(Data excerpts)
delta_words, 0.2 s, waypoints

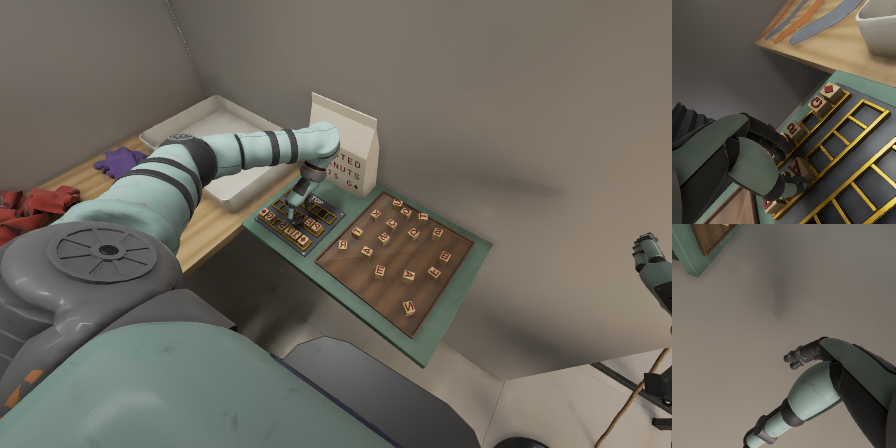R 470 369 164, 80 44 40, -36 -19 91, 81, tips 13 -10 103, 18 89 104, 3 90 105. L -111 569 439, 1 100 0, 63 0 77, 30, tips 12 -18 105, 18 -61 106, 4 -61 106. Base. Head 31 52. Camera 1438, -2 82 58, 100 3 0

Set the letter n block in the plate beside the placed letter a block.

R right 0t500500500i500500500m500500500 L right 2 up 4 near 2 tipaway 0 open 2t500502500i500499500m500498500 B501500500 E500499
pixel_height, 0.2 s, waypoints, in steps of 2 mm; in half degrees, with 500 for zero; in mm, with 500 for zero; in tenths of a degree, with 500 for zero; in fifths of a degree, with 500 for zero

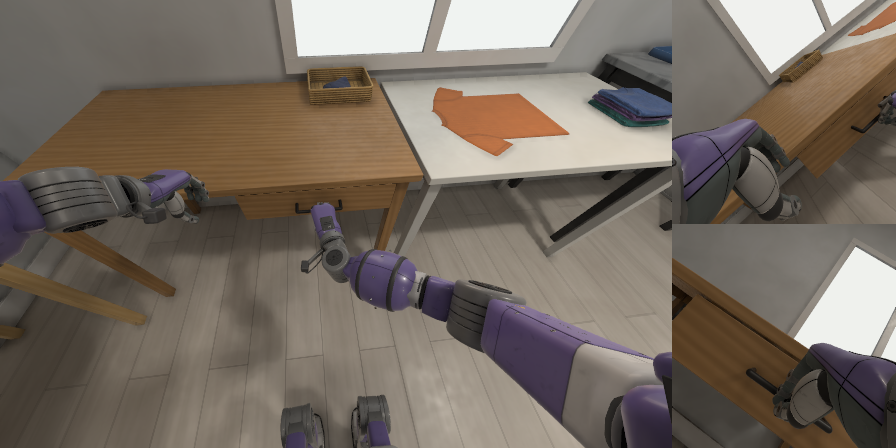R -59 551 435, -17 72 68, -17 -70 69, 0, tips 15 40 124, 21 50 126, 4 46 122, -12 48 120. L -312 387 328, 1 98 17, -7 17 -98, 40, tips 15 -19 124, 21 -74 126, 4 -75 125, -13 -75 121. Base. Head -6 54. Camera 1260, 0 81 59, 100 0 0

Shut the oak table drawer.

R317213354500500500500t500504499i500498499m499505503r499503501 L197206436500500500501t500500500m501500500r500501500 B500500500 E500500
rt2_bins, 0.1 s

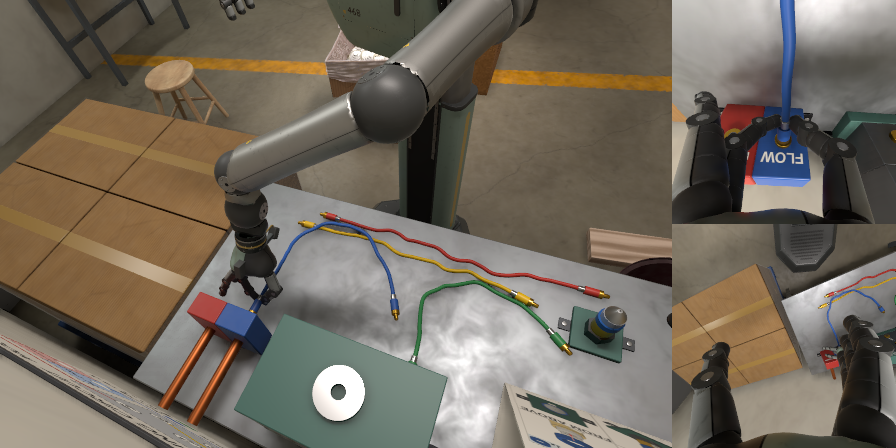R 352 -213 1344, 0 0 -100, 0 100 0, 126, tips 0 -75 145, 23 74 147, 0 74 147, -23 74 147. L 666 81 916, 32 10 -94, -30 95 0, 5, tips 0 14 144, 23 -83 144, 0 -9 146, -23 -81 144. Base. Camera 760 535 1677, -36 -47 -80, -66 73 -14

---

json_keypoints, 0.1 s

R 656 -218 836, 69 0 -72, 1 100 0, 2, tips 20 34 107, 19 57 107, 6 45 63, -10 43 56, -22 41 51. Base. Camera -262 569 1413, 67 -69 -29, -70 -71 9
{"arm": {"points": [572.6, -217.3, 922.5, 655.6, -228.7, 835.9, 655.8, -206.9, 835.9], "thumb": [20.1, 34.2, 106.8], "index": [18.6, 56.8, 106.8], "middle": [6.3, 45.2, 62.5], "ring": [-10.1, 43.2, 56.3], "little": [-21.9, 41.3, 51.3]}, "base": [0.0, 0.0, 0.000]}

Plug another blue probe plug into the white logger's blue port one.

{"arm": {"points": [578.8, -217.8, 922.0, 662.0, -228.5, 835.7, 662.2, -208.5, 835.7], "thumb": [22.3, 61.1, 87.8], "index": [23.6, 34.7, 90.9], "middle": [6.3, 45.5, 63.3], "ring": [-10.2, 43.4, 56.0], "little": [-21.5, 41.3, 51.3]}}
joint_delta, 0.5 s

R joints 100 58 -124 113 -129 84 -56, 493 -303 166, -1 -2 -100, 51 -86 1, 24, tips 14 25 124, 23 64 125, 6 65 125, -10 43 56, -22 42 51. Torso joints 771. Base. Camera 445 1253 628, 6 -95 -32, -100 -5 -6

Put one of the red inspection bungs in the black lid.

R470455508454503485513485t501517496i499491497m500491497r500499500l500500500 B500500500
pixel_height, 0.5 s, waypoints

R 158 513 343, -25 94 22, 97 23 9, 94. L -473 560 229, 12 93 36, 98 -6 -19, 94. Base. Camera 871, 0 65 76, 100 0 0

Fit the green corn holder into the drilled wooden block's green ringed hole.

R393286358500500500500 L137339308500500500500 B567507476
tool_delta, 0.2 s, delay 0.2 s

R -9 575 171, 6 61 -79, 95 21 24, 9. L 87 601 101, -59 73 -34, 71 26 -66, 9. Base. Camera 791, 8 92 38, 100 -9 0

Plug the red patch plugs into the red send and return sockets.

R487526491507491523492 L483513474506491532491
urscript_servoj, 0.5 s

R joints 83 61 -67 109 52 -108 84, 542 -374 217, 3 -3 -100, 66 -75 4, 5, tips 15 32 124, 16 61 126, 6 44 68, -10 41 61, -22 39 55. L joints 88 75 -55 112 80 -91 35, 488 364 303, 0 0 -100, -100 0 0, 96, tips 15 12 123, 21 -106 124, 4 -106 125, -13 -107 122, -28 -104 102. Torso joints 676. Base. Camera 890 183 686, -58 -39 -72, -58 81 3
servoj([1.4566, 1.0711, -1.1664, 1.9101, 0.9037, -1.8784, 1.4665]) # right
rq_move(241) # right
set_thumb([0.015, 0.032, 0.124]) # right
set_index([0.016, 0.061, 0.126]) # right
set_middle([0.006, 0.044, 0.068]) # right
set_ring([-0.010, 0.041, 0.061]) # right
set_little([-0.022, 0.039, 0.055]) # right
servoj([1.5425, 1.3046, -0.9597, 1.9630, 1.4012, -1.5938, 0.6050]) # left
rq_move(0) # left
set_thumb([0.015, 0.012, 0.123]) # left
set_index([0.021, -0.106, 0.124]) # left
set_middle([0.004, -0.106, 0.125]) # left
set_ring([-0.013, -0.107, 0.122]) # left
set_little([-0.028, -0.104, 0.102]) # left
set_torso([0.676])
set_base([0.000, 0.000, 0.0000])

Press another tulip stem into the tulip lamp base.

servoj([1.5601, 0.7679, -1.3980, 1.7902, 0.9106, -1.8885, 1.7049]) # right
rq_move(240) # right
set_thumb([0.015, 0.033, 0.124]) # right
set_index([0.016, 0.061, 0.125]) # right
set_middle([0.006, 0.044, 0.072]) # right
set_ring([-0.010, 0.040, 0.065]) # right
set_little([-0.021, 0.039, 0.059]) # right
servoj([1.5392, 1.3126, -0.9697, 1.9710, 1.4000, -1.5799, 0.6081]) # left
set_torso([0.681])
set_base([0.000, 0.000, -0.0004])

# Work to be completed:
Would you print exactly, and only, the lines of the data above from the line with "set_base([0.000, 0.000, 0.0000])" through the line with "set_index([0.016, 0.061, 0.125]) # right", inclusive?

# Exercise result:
set_base([0.000, 0.000, 0.0000])

Press another tulip stem into the tulip lamp base.

servoj([1.5601, 0.7679, -1.3980, 1.7902, 0.9106, -1.8885, 1.7049]) # right
rq_move(240) # right
set_thumb([0.015, 0.033, 0.124]) # right
set_index([0.016, 0.061, 0.125]) # right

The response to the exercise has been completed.